Он ухватился за колеса обеими руками и толчком послал себя вперед, семнадцать футов прочь от дома, девятнадцать с половиной вдоль границы сада и семнадцать – обратно. Двор размером с носовой платок – не место для упражнений, но выбора у него не было. Вначале, когда он еще ездил туда-сюда по улицам или хотя бы пытался, его вечно кто-нибудь останавливал. «Могу я вызвать вам такси, сэр? Вы в порядке, мистер? Эй, приятель, помощь не нужна?» Ханна оставляла его в покое. Во всяком случае, теперь. Но не в первые несколько раз. Он слышал хруст гравия под ее высокими каблуками – ноги, как она любила говорить, «это лучшее, что во мне есть; ноги и ум», и она любила их демонстрировать, – и вот она стоит перед ним, преграждая дорогу.

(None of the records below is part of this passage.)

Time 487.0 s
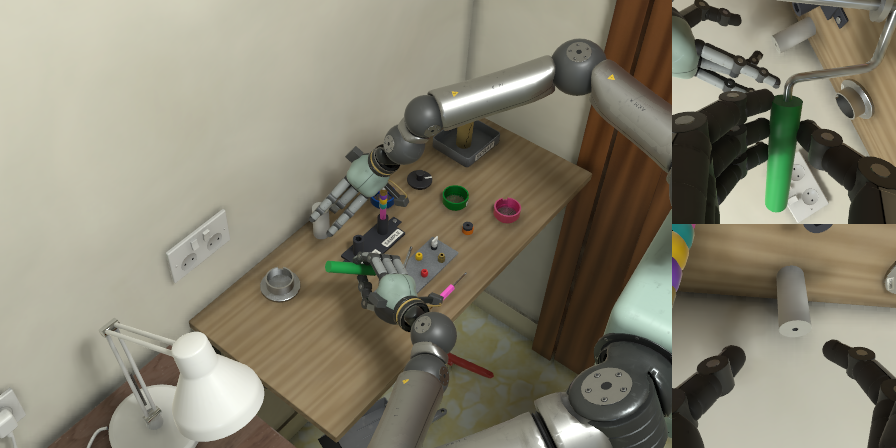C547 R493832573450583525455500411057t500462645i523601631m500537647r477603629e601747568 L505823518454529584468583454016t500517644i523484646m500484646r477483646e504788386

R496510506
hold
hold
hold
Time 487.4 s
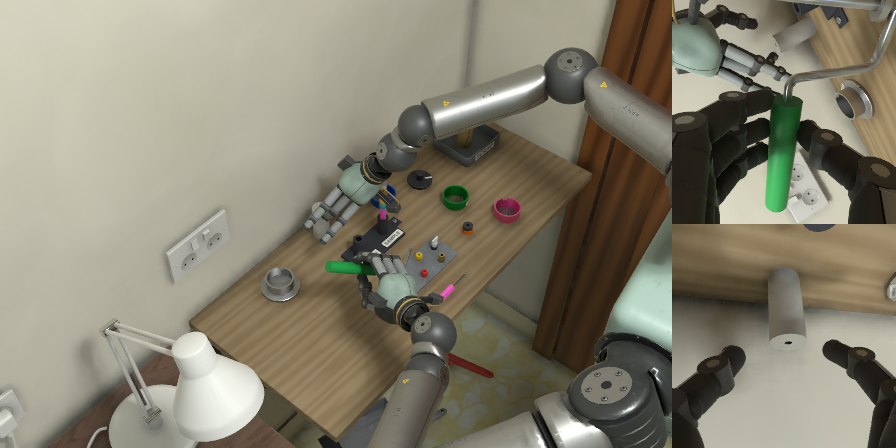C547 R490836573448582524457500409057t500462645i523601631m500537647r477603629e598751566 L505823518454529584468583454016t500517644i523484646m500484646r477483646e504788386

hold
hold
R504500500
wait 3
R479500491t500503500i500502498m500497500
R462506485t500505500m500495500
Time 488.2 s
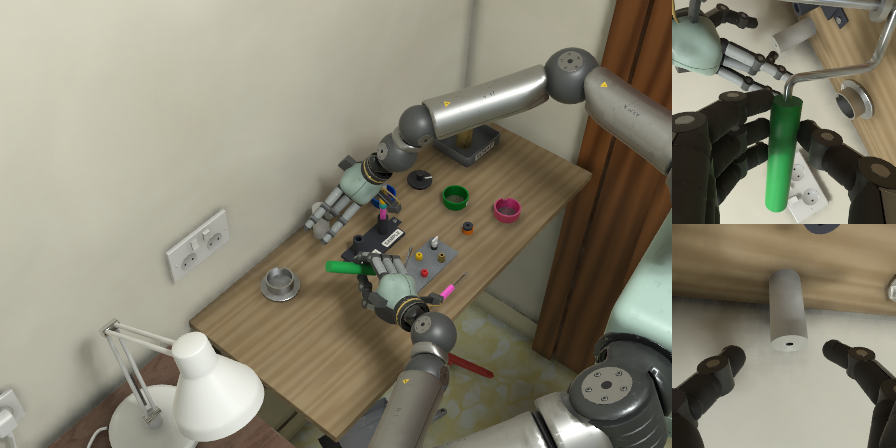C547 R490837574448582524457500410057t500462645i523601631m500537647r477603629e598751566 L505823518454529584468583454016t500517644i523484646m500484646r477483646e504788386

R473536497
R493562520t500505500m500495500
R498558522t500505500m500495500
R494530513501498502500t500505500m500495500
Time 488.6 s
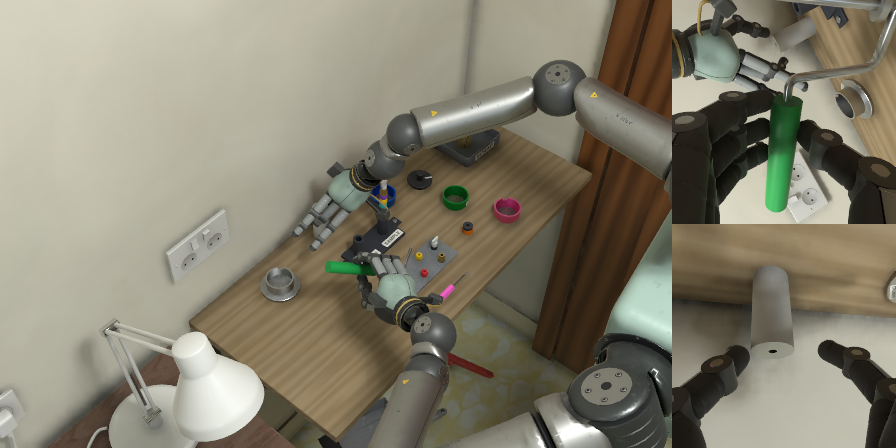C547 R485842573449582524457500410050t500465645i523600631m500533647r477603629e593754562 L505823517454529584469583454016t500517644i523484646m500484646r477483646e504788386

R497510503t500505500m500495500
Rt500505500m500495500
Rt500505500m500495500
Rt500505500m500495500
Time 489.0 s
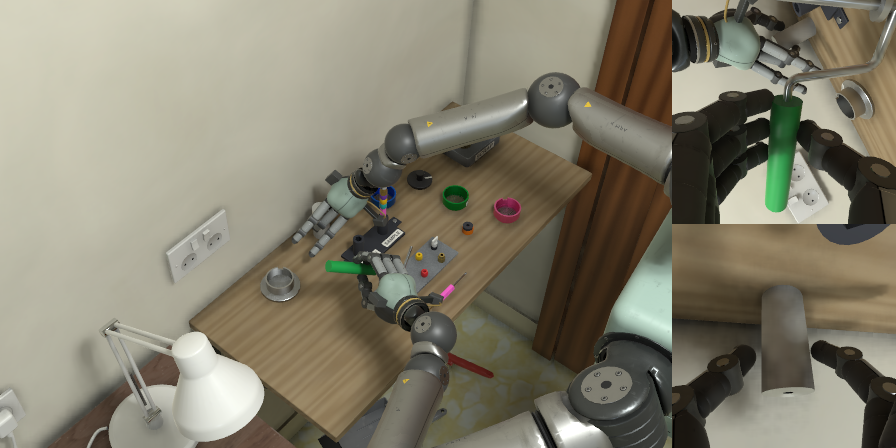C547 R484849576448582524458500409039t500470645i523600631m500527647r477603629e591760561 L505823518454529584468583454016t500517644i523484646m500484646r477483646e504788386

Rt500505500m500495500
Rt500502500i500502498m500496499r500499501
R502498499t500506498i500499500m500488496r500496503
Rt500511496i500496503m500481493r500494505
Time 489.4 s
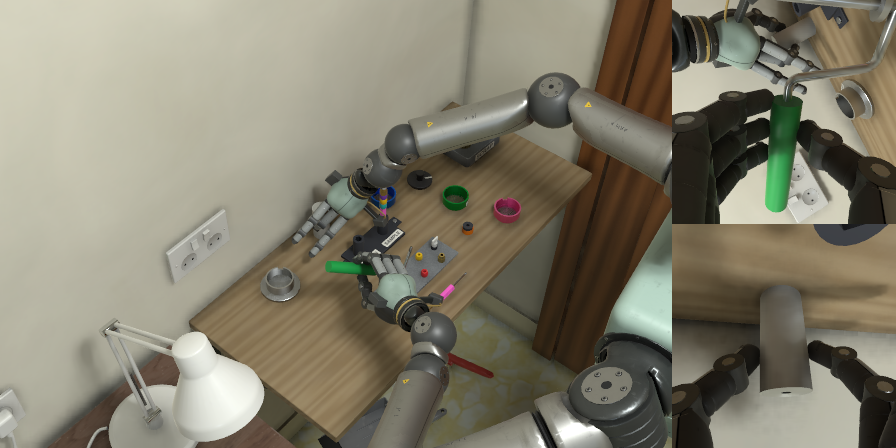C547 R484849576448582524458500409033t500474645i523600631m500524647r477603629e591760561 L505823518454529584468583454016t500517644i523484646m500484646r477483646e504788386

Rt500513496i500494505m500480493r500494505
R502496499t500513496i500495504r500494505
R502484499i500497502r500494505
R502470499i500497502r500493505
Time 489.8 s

Даже в темноте было видно, как горят решимостью ее глаза – решимостью помочь, и волосы, которые вечно выбивались из ее французского пучка, светились бледным нимбом вокруг головы.
– Что ты тут делаешь совершенно один посреди ночи? – спрашивала она.
– Сейчас не середина ночи.
– Что ты тут делаешь совершенно один, в темноте?
– А на что это похоже – как тебе кажется?
– Не знаю. Поэтому и спрашиваю.
– Прогуливаюсь. По-своему, конечно. И «совершенно один» – это необходимое условие, Ханна. – Он знал, что это жестоко, но просто не мог удержаться.
– Было бы куда как лучше, если бы ты заговорил.
– …как считает институт Уильяма Алансона Уайта.
Еще один удар ниже пояса. Для нее была очень важна принадлежность к этому институту. Она признавала, что никогда бы не смогла стать врачом. Она была слишком брезгливой. Но аттестация института позволяла ей исцелять человеческий рассудок, не имея при этом дела с человеческими телами. И все же этот выпад против ее учреждения прозвучал так, будто она была взрослой, а он – капризным ребенком.
Слава богу, эти сцены в саду прекратились еще до того, как к ним въехала Чарли. Было бы невыносимо, доведись ей принимать в этом участие. Нет, дело не в ее дискомфорте – ему просто не хотелось выставлять себя напоказ. Вообще-то они с Ханной не ходили на улицу, чтобы поругаться. Но Шарлотт, должно быть, уже успела наслушаться их ссор, которые происходили в стенах дома. Впрочем, она никогда ничего не говорила. В отличие от Ханны, она не верила в целительную силу разговоров. Да уж, он и Чарли – одного поля ягода: вечно настороже, замкнутые, и совесть нечиста. Хотя будь он проклят, если понимает, отчего она так мучится совестью. Нет, это тоже неправда. Нечистая совесть – это цена выживания.